Long-term results for children with high-risk neuroblastoma treated on a randomized trial of myeloablative therapy followed by 13-cis-retinoic acid: a children's oncology group study

Abstract

PURPOSE We assessed the long-term outcome of patients enrolled on CCG-3891, a high-risk neuroblastoma study in which patients were randomly assigned to undergo autologous purged bone marrow transplantation (ABMT) or to receive chemotherapy, and subsequent treatment with 13-cis-retinoic acid (cis-RA). PATIENTS AND METHODS Patients received the same induction chemotherapy, with random assignment (N = 379) to consolidation with myeloablative chemotherapy, total-body irradiation, and ABMT versus three cycles of intensive chemotherapy. Patients who completed consolidation without disease progression were randomly assigned to receive no further therapy or cis-RA for 6 months. Results The event-free survival (EFS) for patients randomly assigned to ABMT was significantly higher than those randomly assigned to chemotherapy; the 5-year EFS (mean +/- SE) was 30% +/- 4% versus 19% +/- 3%, respectively (P = .04). The 5-year EFS (42% +/- 5% v 31% +/- 5%) from the time of second random assignment was higher for cis-RA than for no further therapy, though it was not significant. Overall survival (OS) was significantly higher for each random assignment by a test of the log(-log(.)) transformation of the survival estimates at 5 years (P < .01). The 5-year OS from the second random assignment of patients who underwent both random assignments and who were assigned to ABMT/cis-RA was 59% +/- 8%; for ABMT/no cis-RA, it was 41% +/- 8% [corrected]; for continuing chemotherapy/cis-RA, it was 38% +/- 7%; and for chemotherapy/no cis-RA, it was 36% +/- 7%.

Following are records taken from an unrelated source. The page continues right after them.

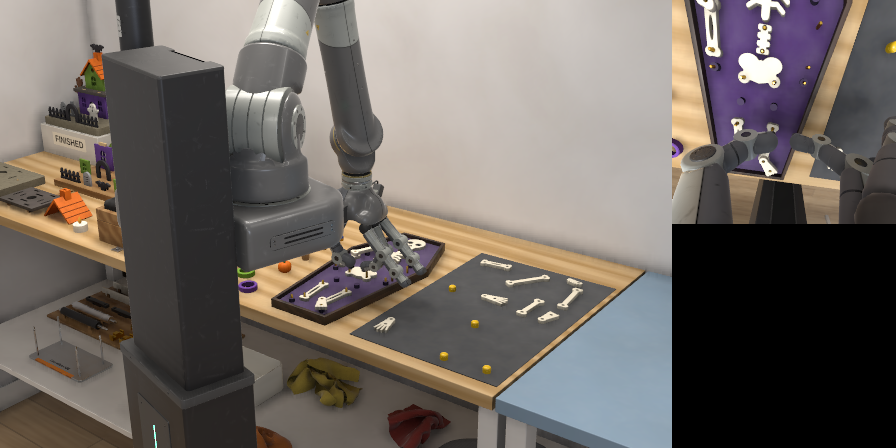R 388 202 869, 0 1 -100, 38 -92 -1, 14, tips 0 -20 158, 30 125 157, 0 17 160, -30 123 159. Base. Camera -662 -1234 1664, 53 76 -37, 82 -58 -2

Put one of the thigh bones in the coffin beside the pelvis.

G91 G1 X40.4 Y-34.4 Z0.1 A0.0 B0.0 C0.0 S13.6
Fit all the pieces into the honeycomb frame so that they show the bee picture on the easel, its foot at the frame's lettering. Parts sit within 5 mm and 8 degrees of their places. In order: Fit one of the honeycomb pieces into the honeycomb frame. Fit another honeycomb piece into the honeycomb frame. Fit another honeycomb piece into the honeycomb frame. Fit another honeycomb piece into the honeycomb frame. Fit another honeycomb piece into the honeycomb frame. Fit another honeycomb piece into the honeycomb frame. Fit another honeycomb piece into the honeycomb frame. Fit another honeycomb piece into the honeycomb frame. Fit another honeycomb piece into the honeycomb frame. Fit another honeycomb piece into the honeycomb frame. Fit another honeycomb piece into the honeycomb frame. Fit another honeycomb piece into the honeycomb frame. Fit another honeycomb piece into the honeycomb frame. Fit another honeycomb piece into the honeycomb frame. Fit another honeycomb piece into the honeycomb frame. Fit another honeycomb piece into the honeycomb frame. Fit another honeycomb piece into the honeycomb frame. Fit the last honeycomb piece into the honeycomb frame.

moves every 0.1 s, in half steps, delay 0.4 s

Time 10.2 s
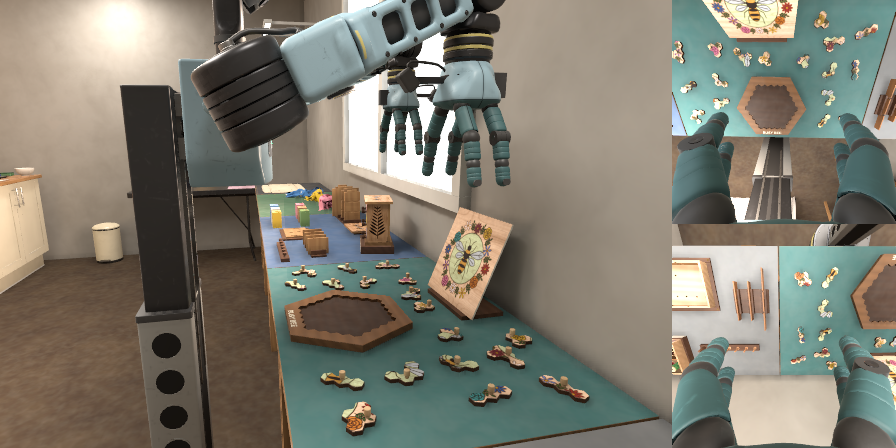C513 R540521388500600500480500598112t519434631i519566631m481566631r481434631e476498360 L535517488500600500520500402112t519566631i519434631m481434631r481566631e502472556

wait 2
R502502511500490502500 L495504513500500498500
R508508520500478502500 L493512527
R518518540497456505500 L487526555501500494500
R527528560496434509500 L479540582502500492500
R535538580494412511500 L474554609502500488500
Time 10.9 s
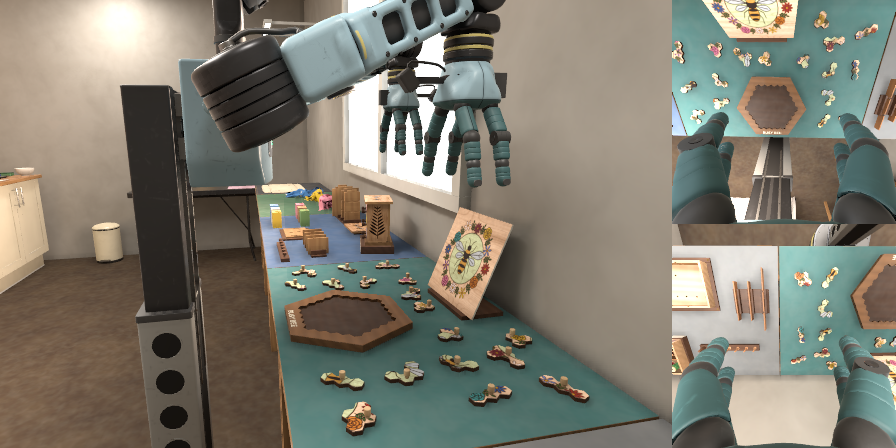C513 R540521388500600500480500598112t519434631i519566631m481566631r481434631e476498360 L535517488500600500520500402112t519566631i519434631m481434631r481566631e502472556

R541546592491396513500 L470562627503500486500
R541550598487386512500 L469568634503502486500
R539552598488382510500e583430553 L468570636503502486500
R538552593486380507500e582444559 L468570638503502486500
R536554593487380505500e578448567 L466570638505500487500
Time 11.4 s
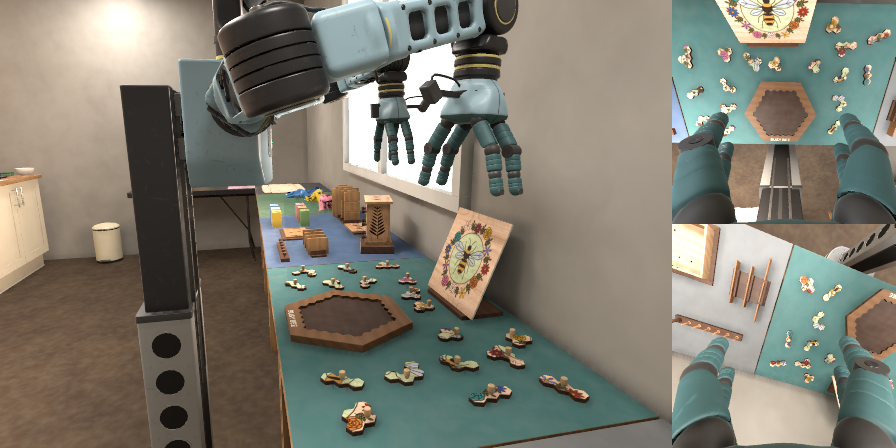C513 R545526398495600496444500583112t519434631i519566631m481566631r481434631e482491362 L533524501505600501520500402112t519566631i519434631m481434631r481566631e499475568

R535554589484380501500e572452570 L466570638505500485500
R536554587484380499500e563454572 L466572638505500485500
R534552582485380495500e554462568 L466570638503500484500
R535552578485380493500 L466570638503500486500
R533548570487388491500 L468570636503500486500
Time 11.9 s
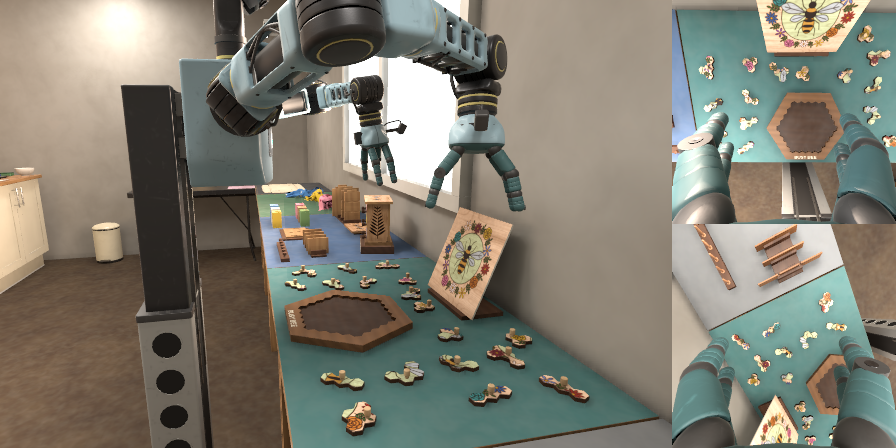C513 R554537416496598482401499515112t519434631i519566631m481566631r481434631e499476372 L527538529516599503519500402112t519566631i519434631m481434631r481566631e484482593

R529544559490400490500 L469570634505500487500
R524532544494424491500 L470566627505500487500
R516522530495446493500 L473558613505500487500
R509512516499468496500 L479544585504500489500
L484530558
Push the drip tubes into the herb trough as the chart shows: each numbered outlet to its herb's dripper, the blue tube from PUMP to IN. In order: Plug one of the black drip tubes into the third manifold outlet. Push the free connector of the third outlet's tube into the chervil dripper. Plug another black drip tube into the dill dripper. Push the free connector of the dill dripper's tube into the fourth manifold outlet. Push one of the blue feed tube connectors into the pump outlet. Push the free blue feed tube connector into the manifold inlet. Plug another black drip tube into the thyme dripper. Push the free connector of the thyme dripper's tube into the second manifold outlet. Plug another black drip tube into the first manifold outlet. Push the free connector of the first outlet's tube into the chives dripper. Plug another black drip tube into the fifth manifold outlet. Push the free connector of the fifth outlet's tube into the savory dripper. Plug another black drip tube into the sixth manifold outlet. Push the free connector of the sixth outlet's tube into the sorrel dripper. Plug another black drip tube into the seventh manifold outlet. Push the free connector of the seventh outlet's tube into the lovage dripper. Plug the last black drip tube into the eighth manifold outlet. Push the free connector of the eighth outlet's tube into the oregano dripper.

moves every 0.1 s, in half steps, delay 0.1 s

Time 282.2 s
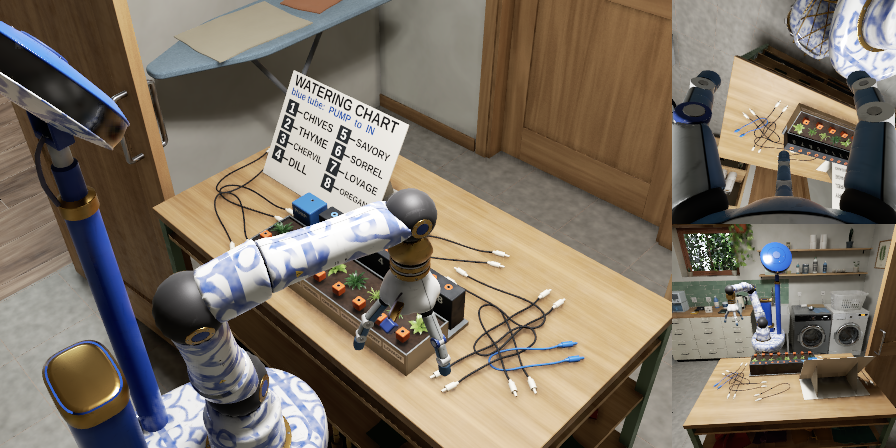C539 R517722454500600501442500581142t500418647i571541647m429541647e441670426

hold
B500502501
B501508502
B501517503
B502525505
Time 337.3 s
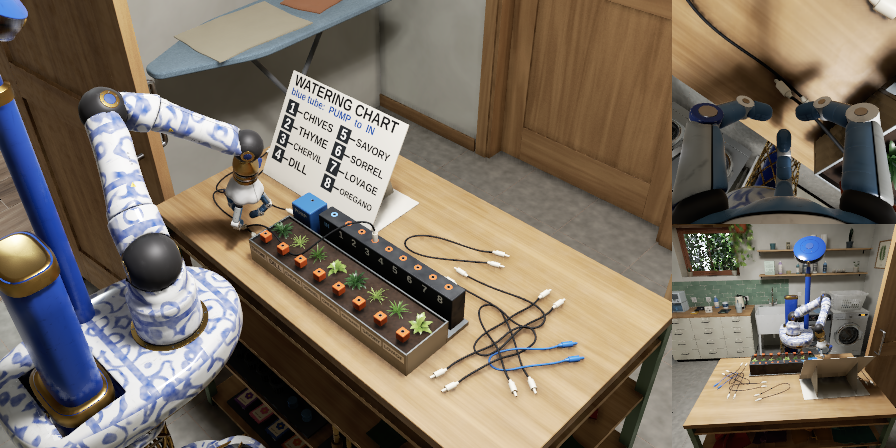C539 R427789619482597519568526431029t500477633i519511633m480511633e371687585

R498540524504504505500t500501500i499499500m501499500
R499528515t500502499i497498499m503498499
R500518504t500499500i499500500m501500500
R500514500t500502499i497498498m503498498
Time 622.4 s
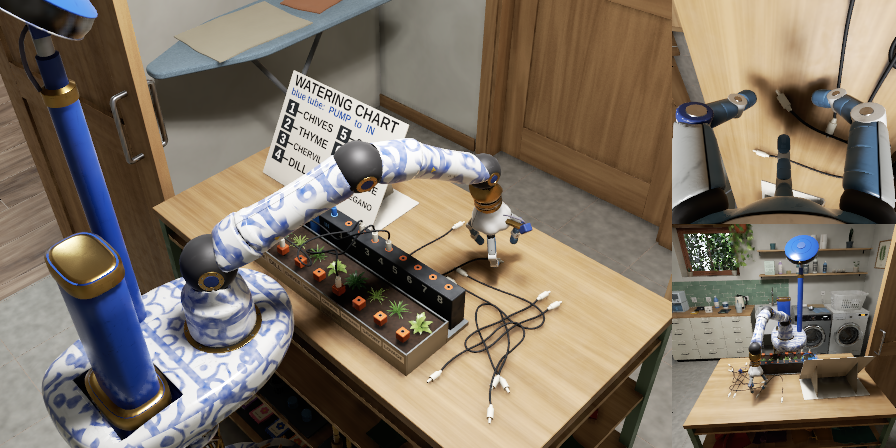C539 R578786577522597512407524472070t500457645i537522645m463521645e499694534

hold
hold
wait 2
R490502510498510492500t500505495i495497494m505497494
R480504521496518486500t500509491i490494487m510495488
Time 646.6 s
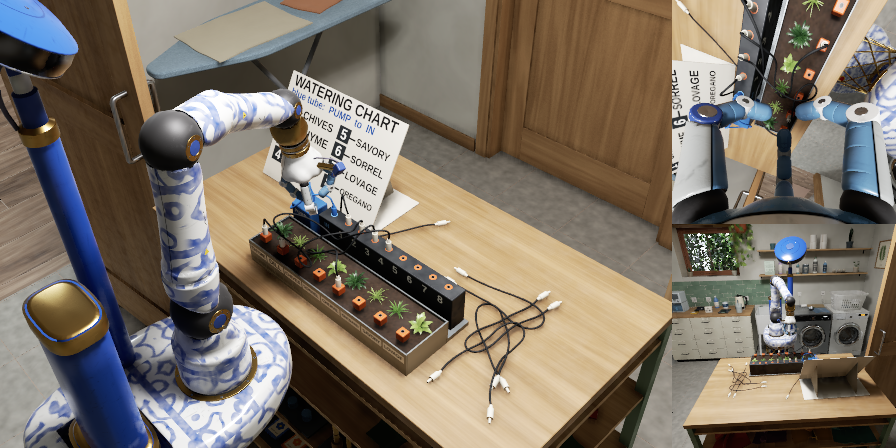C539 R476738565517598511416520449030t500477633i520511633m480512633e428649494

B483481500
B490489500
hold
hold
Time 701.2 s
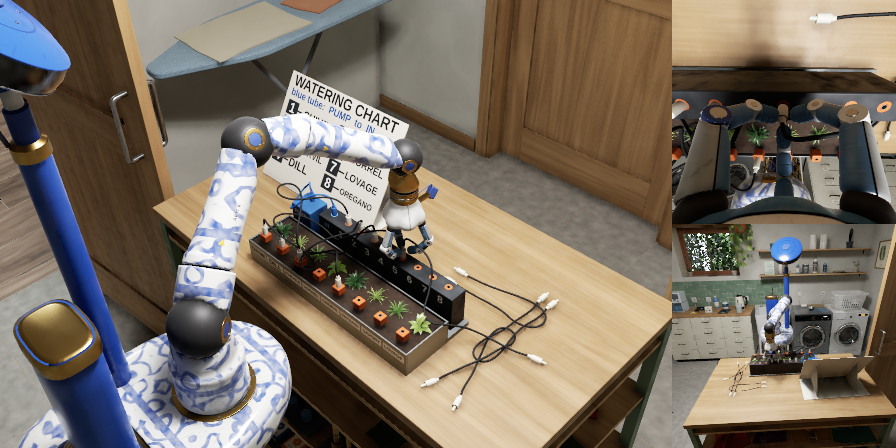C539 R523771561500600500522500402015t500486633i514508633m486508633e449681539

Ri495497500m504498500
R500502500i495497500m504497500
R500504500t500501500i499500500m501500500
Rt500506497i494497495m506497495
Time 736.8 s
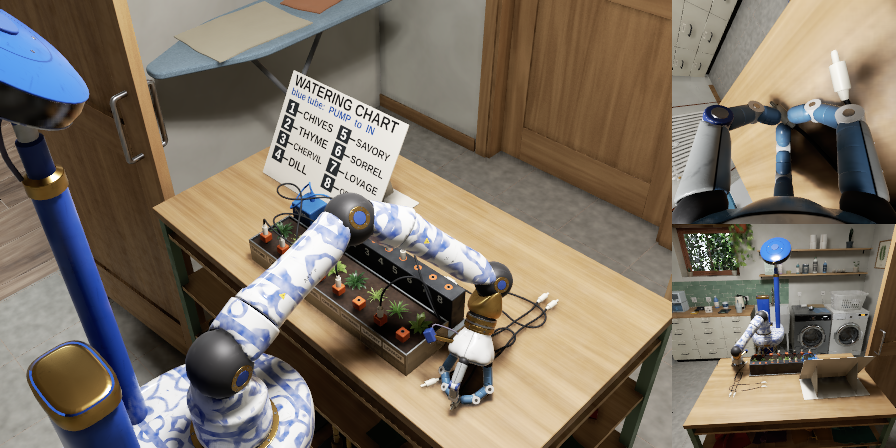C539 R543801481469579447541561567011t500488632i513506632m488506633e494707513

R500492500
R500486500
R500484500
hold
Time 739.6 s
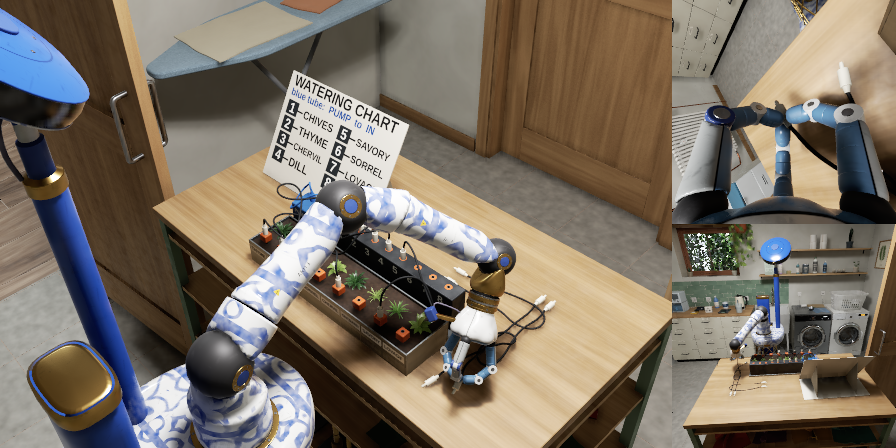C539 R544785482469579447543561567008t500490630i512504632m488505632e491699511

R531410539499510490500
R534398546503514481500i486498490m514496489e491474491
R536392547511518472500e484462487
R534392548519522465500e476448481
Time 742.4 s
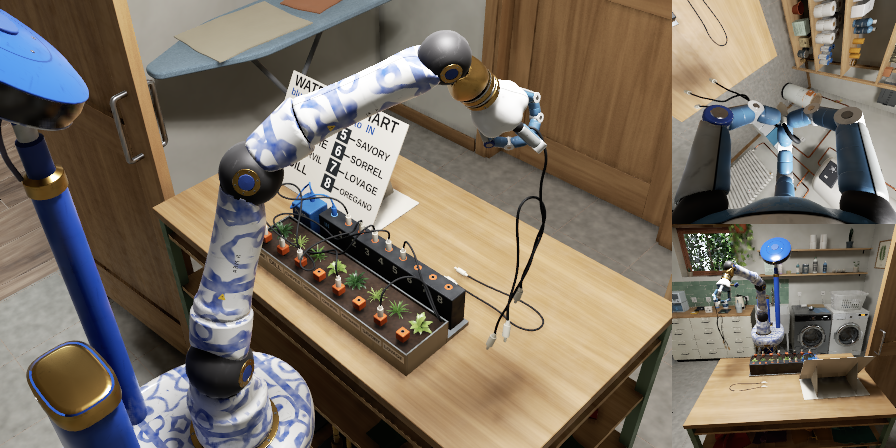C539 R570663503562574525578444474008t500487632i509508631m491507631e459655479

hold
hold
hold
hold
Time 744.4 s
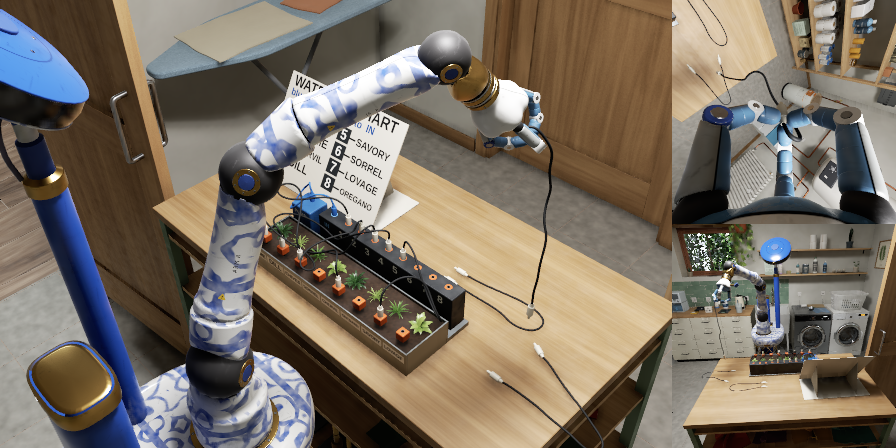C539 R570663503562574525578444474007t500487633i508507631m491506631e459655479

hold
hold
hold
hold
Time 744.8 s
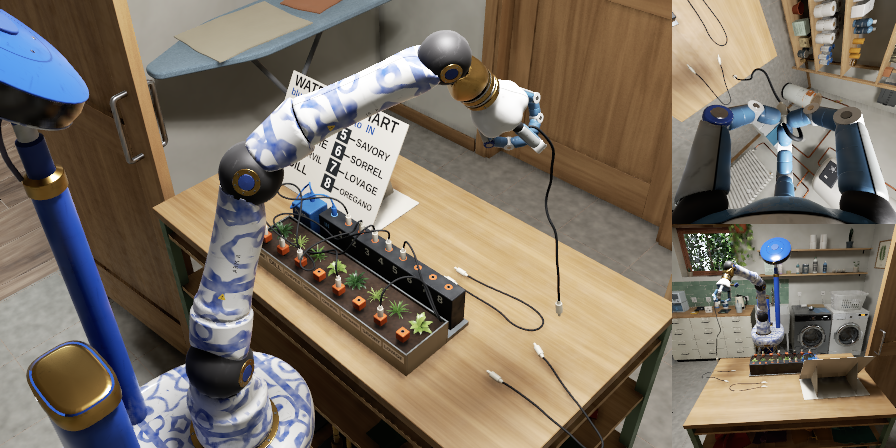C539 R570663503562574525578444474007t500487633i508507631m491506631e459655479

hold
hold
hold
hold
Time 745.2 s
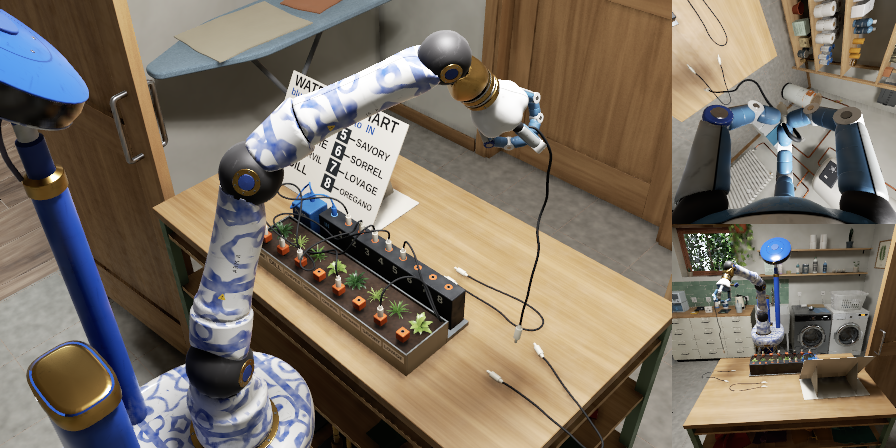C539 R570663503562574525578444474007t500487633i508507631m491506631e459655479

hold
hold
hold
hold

Conclusion: Myeloablative therapy and autologous hematopoietic cell rescue result in significantly better 5-year EFS than nonmyeloablative chemo therapy; neither myeloablative therapy with [corrected] autologous hematopoietic cell rescue nor cis-RA given after consolidation therapy significantly improved OS.

Fig 1.

(A) Event-free survival (EFS) and overall survival (OS) for all patients (N = 539). (B) EFS and OS for patients with stage 4 disease (n = 466).

Fig 2.

(A) Event-free survival for patients randomly assigned to continuing chemotherapy (CC; n = 190) versus autologous bone marrow transplantation (BMT; n = 189). P = .0434. (B) Overall survival for patients randomly assigned to CC (n = 190) versus BMT (n = 189). P = .3917 by log-rank test; P < .0001 by test of the log(−log(.)) transformation of the survival estimates at 5 years.

Fig 3.

(A) Event-free survival for patients randomly assigned to 13-cis-retinoic acid (cis-RA) (n = 130) versus no cis-RA (n = 128). P = .1219. (B) Overall survival for patients randomly asigned to cis-RA (n = 130) versus no cis-RA (n = 128). P = .1946 by log-rank test; P = .0006 by test of the log(−log(.)) transformation of the survival estimates at 5 years.

Fig 4.

(A) Event-free survival for patients who participated in both the first and second random assignments (autologous bone marrow transplantation + 13-cis-retinoic acid [cis-RA] [n = 50] versus continuing chemotherapy (CC) + no cis-RA [n = 53]). P = .0038. (B) Overall survival for patients who participated in both the first and second random assignments (autologous bone marrow transportation + cis-RA versus CC + no cis-RA) P = .0540.